For all immuno-blotting assay, the amounts of PBA1 detected with anti-PBA1 antibody (ab98861, Abcam, England) were used as loading controls. Primers used for p35S:BRK1-GFP and pBRK1:BRK1-GFP plasmids construction are listed in Table S1.

RNA isolation and real-time quantitative RT-PCR (RT-qPCR)

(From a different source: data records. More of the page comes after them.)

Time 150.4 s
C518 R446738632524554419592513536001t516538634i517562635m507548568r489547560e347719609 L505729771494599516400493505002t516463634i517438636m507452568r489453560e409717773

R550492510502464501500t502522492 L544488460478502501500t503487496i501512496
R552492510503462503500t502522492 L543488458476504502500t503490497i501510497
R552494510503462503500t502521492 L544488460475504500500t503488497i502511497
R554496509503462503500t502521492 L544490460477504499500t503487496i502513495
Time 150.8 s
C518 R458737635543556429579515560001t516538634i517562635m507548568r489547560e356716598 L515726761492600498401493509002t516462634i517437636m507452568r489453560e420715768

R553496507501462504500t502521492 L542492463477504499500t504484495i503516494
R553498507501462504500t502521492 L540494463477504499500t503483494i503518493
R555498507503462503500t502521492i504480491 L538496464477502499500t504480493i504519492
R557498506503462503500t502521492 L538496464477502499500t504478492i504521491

Total RNAs were extracted from the roots of 4-day-old seedlings with TRIzol reagent (15,596–026, Invitrogen, USA). The first-strand DNAs were synthesized with oligo (dT15) primer by using Uelris RT mix with DNase (All-in-one) (R2020, US Everbright® Inc, USA) with 1 μg total RNAs. Real-time qPCRs were carried out with the FastStart Essential DNA Green Master kit (06402712001, Roche, Switzerland) and Bio-Rad CFX96 real-time PCR system. Relative expression levels of the target genes were calculated with 2−△Ct. Expressions levels of GADPH were used as the internal controls. Primers used are listed in Table S1.

Salt sensitivity assay

The experiments were carried out according to Wang et al. (2008b) and Jin et al. (2023). Seeds of the plants from different genotypes were surface sterilized and sown on 1/2 MS medium with or without different concentration of NaCl. Growth status of root hair, primary root, and germination of 4-day-old seedlings were examined. Root hair length, root hair density, primary root length, and biomass were quantitatively measured.

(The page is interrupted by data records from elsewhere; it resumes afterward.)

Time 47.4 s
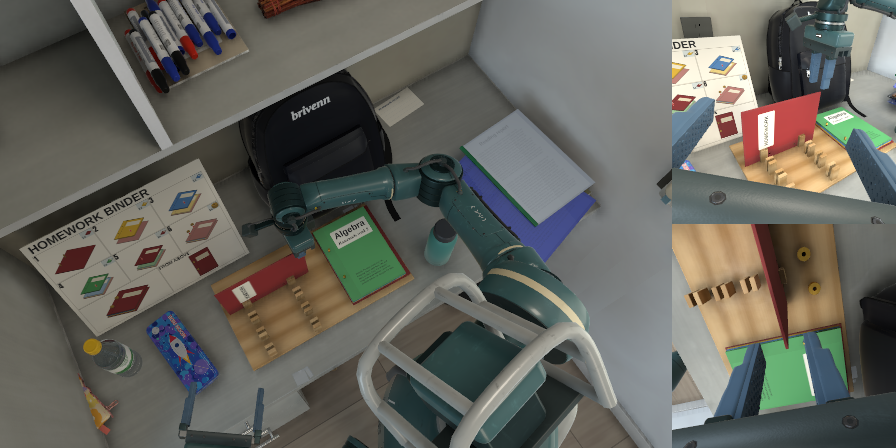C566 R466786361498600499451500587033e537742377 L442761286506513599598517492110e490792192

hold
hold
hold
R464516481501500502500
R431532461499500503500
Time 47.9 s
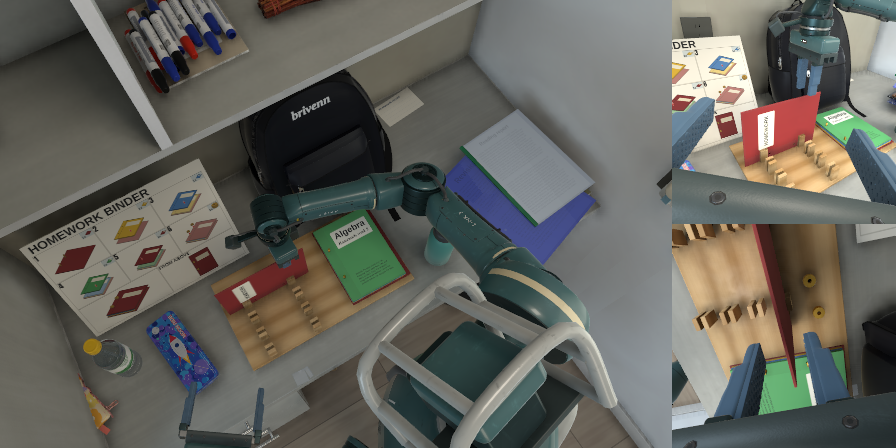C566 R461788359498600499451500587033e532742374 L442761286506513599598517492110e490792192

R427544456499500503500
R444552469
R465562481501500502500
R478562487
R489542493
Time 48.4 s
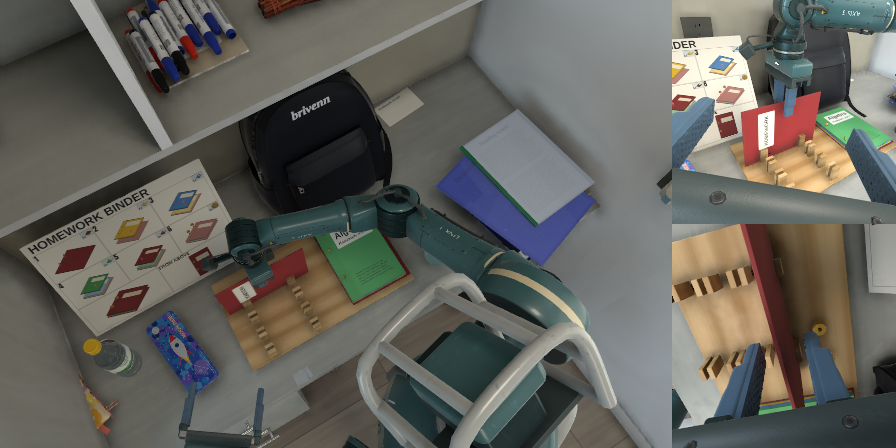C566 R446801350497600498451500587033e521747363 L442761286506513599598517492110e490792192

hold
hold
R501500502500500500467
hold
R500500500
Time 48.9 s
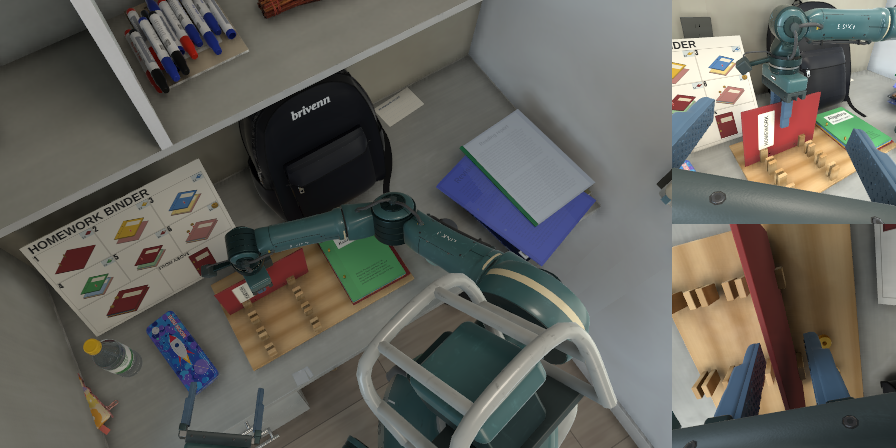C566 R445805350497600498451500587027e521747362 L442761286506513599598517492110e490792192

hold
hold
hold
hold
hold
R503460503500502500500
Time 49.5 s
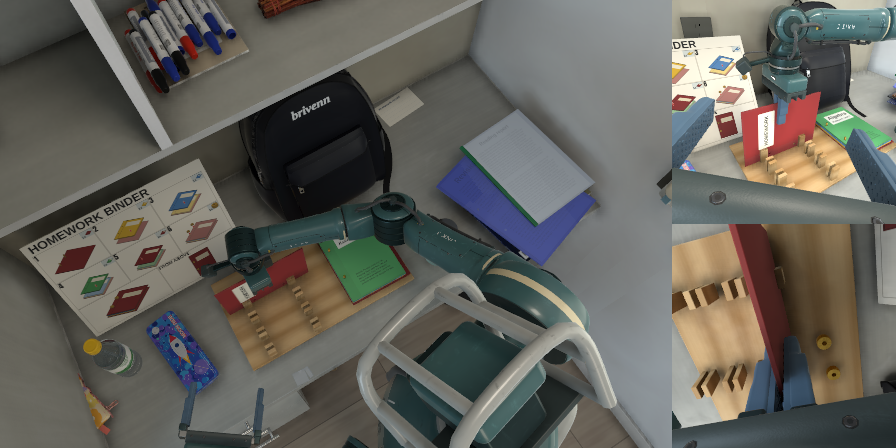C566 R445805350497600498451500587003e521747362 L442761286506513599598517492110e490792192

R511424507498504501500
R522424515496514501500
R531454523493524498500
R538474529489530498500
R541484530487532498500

F-actin microfilaments imaging and quantification

For in planta F-actin observation, the ABD2-GFP marker line was crossed into the spi-142 background and unsegregated spi-142 ABD2-GFP plants were selected in subsequent generations by genomic PCR and GFP fluorescence analyses. F-actin organization in root hairs and root epidermal cells were examined with a spinning disk confocal system built on a DMi8 inverted microscope (Lecia) equipped with a CSU-W1 confocal scanner unit (Yokogawa) and an iXon Ultra 888 EMCCD camera (Andor) with a HC PL APO 63 × N.A.1.30 glycerol objective (Leica). Images were taken through Z-stacking with a 0.5 um z-step. GFP was excited at 488 nm.

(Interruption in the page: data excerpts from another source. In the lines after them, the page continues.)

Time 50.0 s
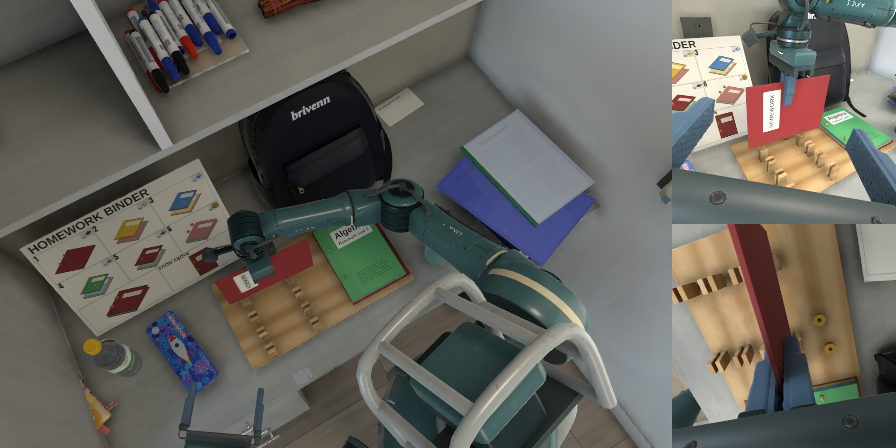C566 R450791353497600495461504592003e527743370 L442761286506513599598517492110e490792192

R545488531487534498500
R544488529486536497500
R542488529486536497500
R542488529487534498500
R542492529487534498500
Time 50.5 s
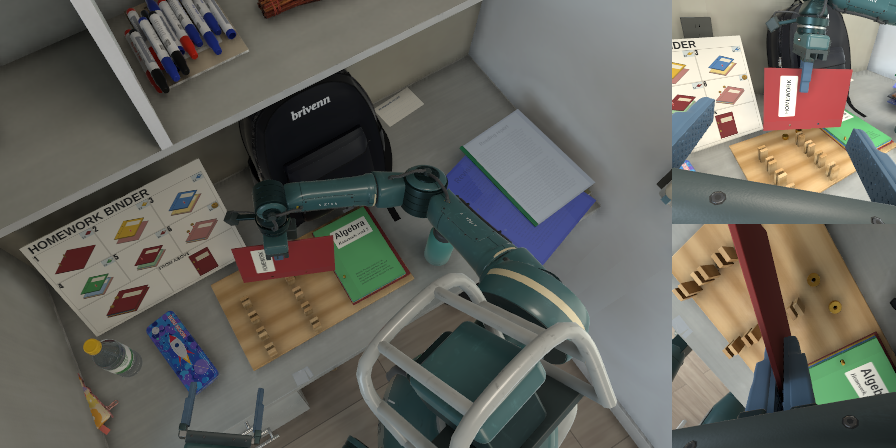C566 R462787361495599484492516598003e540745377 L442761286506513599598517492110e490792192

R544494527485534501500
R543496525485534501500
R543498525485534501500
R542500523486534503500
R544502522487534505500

Actin density measurements were performed according to Guan et al. (2021). Images acquired were opened with Fiji-Image J, and a line of fixed length (10 μm) perpendicular to the directions of most F-actin was draw and the numbers of F-actin across the line were counted. F-actin angles and anisotropy quantifications were performed according to Boudaoud et al. (2014). Images were loaded in Image J and angles of individual F-actin were measured. Actin filaments parallel to the cell extension direction were defined as 0° while those perpendicular to the cell’s longitudinal axis were defined as 90°. For F-actin anisotropy evaluation, the following convention was used: anisotropy score 0 = no order (purely isotropic arrays) and 1 = perfectly ordered (purely anisotropic arrays). For each scenario, a total of 8-10 seedling roots were analyzed, and 2-3 root epidermal cells with clear F-actin configuration in each seedling were selected for quantitative analyses. For F-actin angles analyses, 10 actin filaments or bundles in each cell were selected for measurements, therefore, about 300 (10 x 3 x 10) actin filaments were surveyed in each condition. Values of F-actin angle were divided into 6 intervals (0-15°, 15-30°, 30-45°, 45-60°, 60-75°,75-90°), respectively. The frequency of the F-actin angles in each interval was analyzed, and finally exhibited as a heatmap.

Statistical analyses

Statistical analyses were carried out using Graphpad Prism software. Data are presented as means and standard diviations of the distributions. Student’s t test were performed to determine the significance of differences between data sets. All tests were two tailed, performed at the significance level P = 0.05. For all analyses, P < 0.05 was considered statistically significant (*P < 0.05; ** P < 0.01; *** P < 0.001; **** P < 0.0001; n.s. not significant, P > 0.05).